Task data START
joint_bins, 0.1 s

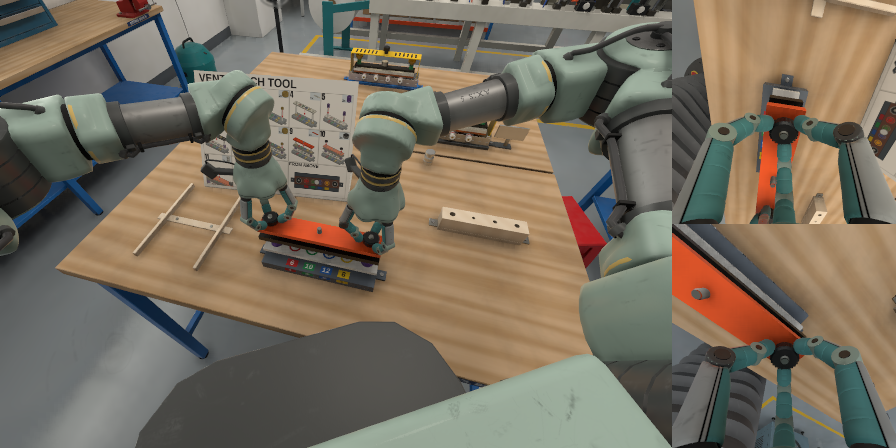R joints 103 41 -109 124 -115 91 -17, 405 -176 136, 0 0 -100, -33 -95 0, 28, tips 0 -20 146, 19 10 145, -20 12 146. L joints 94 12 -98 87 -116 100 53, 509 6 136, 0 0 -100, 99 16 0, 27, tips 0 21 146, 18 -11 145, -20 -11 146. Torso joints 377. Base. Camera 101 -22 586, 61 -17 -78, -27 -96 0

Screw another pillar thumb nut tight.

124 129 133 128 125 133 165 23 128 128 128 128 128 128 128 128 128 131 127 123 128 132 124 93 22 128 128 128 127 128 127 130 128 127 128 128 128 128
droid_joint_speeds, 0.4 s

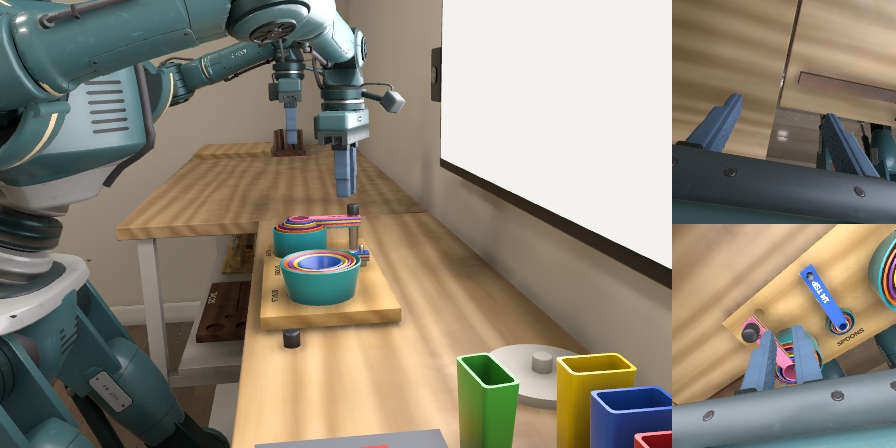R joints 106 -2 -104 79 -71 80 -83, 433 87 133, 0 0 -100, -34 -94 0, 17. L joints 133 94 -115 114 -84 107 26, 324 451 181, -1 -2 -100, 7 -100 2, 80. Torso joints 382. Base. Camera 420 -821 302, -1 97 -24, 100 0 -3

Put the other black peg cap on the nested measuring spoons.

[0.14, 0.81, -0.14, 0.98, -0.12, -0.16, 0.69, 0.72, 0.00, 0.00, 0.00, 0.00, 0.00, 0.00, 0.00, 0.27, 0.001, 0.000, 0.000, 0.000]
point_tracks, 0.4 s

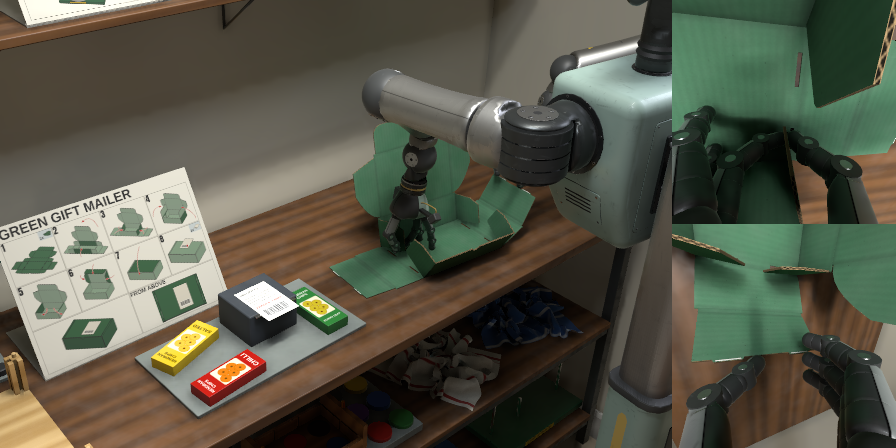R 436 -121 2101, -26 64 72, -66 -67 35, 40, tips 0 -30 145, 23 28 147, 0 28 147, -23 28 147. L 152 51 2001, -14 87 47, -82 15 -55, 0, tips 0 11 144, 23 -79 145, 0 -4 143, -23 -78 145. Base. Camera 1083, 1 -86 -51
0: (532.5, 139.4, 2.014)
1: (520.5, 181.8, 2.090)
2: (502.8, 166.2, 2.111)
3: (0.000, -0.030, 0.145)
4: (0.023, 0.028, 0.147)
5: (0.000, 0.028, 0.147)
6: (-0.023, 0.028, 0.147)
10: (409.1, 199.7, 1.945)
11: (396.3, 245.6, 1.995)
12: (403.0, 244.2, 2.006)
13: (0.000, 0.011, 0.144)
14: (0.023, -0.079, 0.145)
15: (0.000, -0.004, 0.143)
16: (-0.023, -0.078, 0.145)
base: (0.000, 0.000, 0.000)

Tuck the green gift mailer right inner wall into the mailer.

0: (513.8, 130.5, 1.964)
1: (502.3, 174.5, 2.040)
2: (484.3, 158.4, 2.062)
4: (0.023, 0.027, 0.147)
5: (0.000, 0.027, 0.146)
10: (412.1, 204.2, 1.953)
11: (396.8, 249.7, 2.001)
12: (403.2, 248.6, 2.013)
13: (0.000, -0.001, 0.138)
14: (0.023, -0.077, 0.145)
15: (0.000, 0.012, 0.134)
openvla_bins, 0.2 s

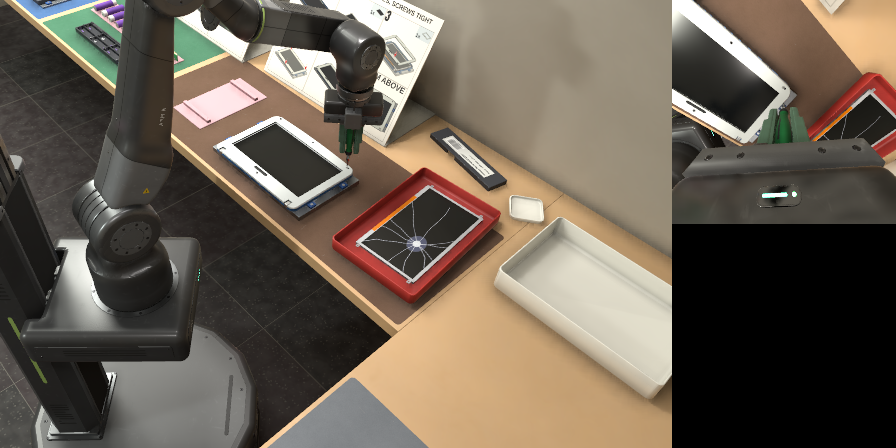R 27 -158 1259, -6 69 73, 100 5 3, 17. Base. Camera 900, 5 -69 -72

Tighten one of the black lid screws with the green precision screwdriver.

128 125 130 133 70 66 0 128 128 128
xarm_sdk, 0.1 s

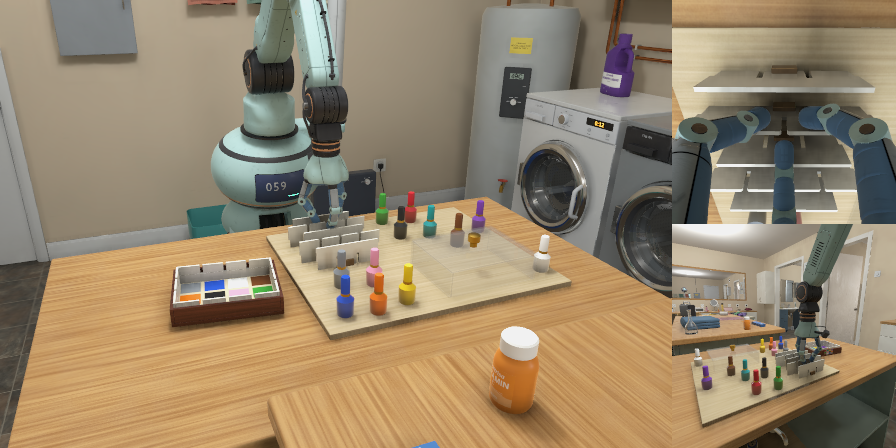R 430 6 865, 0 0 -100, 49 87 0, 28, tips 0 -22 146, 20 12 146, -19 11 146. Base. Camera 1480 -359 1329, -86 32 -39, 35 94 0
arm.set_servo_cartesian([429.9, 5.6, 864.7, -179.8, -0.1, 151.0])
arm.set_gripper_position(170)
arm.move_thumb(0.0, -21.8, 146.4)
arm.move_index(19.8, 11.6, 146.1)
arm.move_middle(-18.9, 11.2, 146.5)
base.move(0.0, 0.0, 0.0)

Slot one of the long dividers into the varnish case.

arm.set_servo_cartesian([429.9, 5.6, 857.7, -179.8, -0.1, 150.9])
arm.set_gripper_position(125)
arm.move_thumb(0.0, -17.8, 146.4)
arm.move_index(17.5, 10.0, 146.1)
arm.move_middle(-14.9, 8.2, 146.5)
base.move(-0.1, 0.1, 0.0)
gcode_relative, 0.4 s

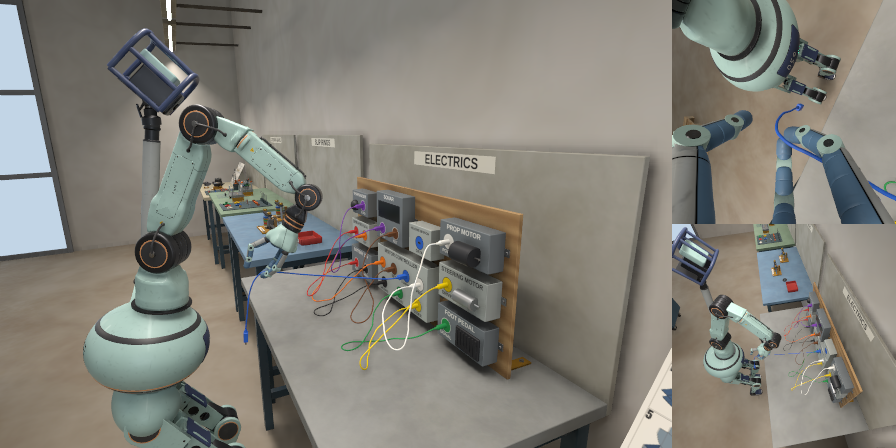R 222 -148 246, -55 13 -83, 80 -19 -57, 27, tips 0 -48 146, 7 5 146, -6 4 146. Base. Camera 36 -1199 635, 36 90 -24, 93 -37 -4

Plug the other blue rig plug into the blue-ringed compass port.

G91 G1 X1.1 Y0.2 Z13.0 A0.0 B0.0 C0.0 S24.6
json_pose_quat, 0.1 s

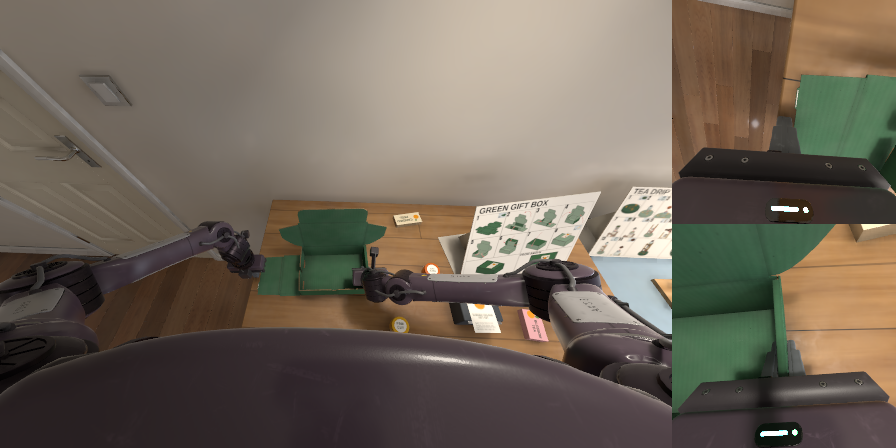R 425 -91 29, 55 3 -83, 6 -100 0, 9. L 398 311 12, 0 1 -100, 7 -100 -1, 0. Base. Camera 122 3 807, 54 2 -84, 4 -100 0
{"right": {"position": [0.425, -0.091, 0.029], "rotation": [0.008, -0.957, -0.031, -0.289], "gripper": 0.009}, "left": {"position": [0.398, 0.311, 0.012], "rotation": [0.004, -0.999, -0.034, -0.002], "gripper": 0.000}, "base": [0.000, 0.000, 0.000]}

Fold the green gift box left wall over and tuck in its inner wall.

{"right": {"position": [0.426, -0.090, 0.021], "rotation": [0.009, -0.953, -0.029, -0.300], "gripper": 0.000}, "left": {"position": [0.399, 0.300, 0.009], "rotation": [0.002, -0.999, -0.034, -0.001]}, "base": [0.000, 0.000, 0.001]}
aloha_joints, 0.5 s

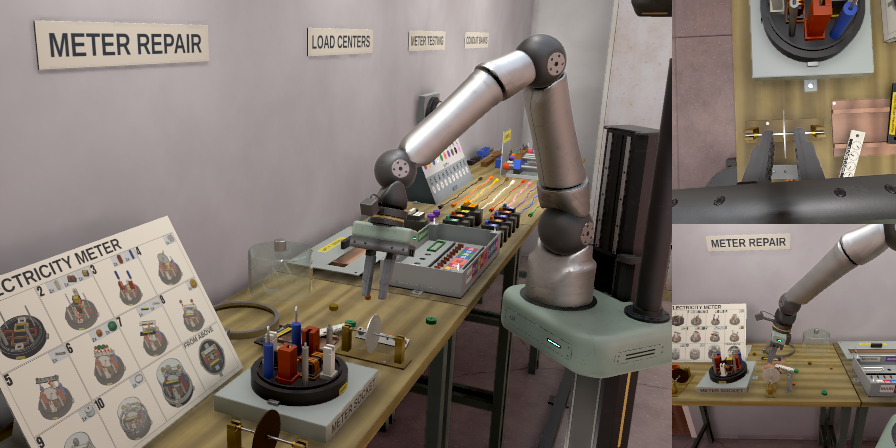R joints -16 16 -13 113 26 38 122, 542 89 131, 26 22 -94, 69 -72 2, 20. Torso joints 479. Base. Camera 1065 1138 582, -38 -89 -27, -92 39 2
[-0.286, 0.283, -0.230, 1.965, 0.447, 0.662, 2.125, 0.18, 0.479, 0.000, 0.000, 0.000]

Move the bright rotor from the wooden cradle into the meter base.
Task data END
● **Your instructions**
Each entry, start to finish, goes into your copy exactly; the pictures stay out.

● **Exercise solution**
joint_bins, 0.1 s

R joints 103 41 -109 124 -115 91 -17, 405 -176 136, 0 0 -100, -33 -95 0, 28, tips 0 -20 146, 19 10 145, -20 12 146. L joints 94 12 -98 87 -116 100 53, 509 6 136, 0 0 -100, 99 16 0, 27, tips 0 21 146, 18 -11 145, -20 -11 146. Torso joints 377. Base. Camera 101 -22 586, 61 -17 -78, -27 -96 0

Screw another pillar thumb nut tight.

124 129 133 128 125 133 165 23 128 128 128 128 128 128 128 128 128 131 127 123 128 132 124 93 22 128 128 128 127 128 127 130 128 127 128 128 128 128
droid_joint_speeds, 0.4 s

R joints 106 -2 -104 79 -71 80 -83, 433 87 133, 0 0 -100, -34 -94 0, 17. L joints 133 94 -115 114 -84 107 26, 324 451 181, -1 -2 -100, 7 -100 2, 80. Torso joints 382. Base. Camera 420 -821 302, -1 97 -24, 100 0 -3

Put the other black peg cap on the nested measuring spoons.

[0.14, 0.81, -0.14, 0.98, -0.12, -0.16, 0.69, 0.72, 0.00, 0.00, 0.00, 0.00, 0.00, 0.00, 0.00, 0.27, 0.001, 0.000, 0.000, 0.000]
point_tracks, 0.4 s

R 436 -121 2101, -26 64 72, -66 -67 35, 40, tips 0 -30 145, 23 28 147, 0 28 147, -23 28 147. L 152 51 2001, -14 87 47, -82 15 -55, 0, tips 0 11 144, 23 -79 145, 0 -4 143, -23 -78 145. Base. Camera 1083, 1 -86 -51
0: (532.5, 139.4, 2.014)
1: (520.5, 181.8, 2.090)
2: (502.8, 166.2, 2.111)
3: (0.000, -0.030, 0.145)
4: (0.023, 0.028, 0.147)
5: (0.000, 0.028, 0.147)
6: (-0.023, 0.028, 0.147)
10: (409.1, 199.7, 1.945)
11: (396.3, 245.6, 1.995)
12: (403.0, 244.2, 2.006)
13: (0.000, 0.011, 0.144)
14: (0.023, -0.079, 0.145)
15: (0.000, -0.004, 0.143)
16: (-0.023, -0.078, 0.145)
base: (0.000, 0.000, 0.000)

Tuck the green gift mailer right inner wall into the mailer.

0: (513.8, 130.5, 1.964)
1: (502.3, 174.5, 2.040)
2: (484.3, 158.4, 2.062)
4: (0.023, 0.027, 0.147)
5: (0.000, 0.027, 0.146)
10: (412.1, 204.2, 1.953)
11: (396.8, 249.7, 2.001)
12: (403.2, 248.6, 2.013)
13: (0.000, -0.001, 0.138)
14: (0.023, -0.077, 0.145)
15: (0.000, 0.012, 0.134)
openvla_bins, 0.2 s

R 27 -158 1259, -6 69 73, 100 5 3, 17. Base. Camera 900, 5 -69 -72

Tighten one of the black lid screws with the green precision screwdriver.

128 125 130 133 70 66 0 128 128 128
xarm_sdk, 0.1 s

R 430 6 865, 0 0 -100, 49 87 0, 28, tips 0 -22 146, 20 12 146, -19 11 146. Base. Camera 1480 -359 1329, -86 32 -39, 35 94 0
arm.set_servo_cartesian([429.9, 5.6, 864.7, -179.8, -0.1, 151.0])
arm.set_gripper_position(170)
arm.move_thumb(0.0, -21.8, 146.4)
arm.move_index(19.8, 11.6, 146.1)
arm.move_middle(-18.9, 11.2, 146.5)
base.move(0.0, 0.0, 0.0)

Slot one of the long dividers into the varnish case.

arm.set_servo_cartesian([429.9, 5.6, 857.7, -179.8, -0.1, 150.9])
arm.set_gripper_position(125)
arm.move_thumb(0.0, -17.8, 146.4)
arm.move_index(17.5, 10.0, 146.1)
arm.move_middle(-14.9, 8.2, 146.5)
base.move(-0.1, 0.1, 0.0)
gcode_relative, 0.4 s

R 222 -148 246, -55 13 -83, 80 -19 -57, 27, tips 0 -48 146, 7 5 146, -6 4 146. Base. Camera 36 -1199 635, 36 90 -24, 93 -37 -4

Plug the other blue rig plug into the blue-ringed compass port.

G91 G1 X1.1 Y0.2 Z13.0 A0.0 B0.0 C0.0 S24.6
json_pose_quat, 0.1 s

R 425 -91 29, 55 3 -83, 6 -100 0, 9. L 398 311 12, 0 1 -100, 7 -100 -1, 0. Base. Camera 122 3 807, 54 2 -84, 4 -100 0
{"right": {"position": [0.425, -0.091, 0.029], "rotation": [0.008, -0.957, -0.031, -0.289], "gripper": 0.009}, "left": {"position": [0.398, 0.311, 0.012], "rotation": [0.004, -0.999, -0.034, -0.002], "gripper": 0.000}, "base": [0.000, 0.000, 0.000]}

Fold the green gift box left wall over and tuck in its inner wall.

{"right": {"position": [0.426, -0.090, 0.021], "rotation": [0.009, -0.953, -0.029, -0.300], "gripper": 0.000}, "left": {"position": [0.399, 0.300, 0.009], "rotation": [0.002, -0.999, -0.034, -0.001]}, "base": [0.000, 0.000, 0.001]}
aloha_joints, 0.5 s

R joints -16 16 -13 113 26 38 122, 542 89 131, 26 22 -94, 69 -72 2, 20. Torso joints 479. Base. Camera 1065 1138 582, -38 -89 -27, -92 39 2
[-0.286, 0.283, -0.230, 1.965, 0.447, 0.662, 2.125, 0.18, 0.479, 0.000, 0.000, 0.000]

Move the bright rotor from the wooden cradle into the meter base.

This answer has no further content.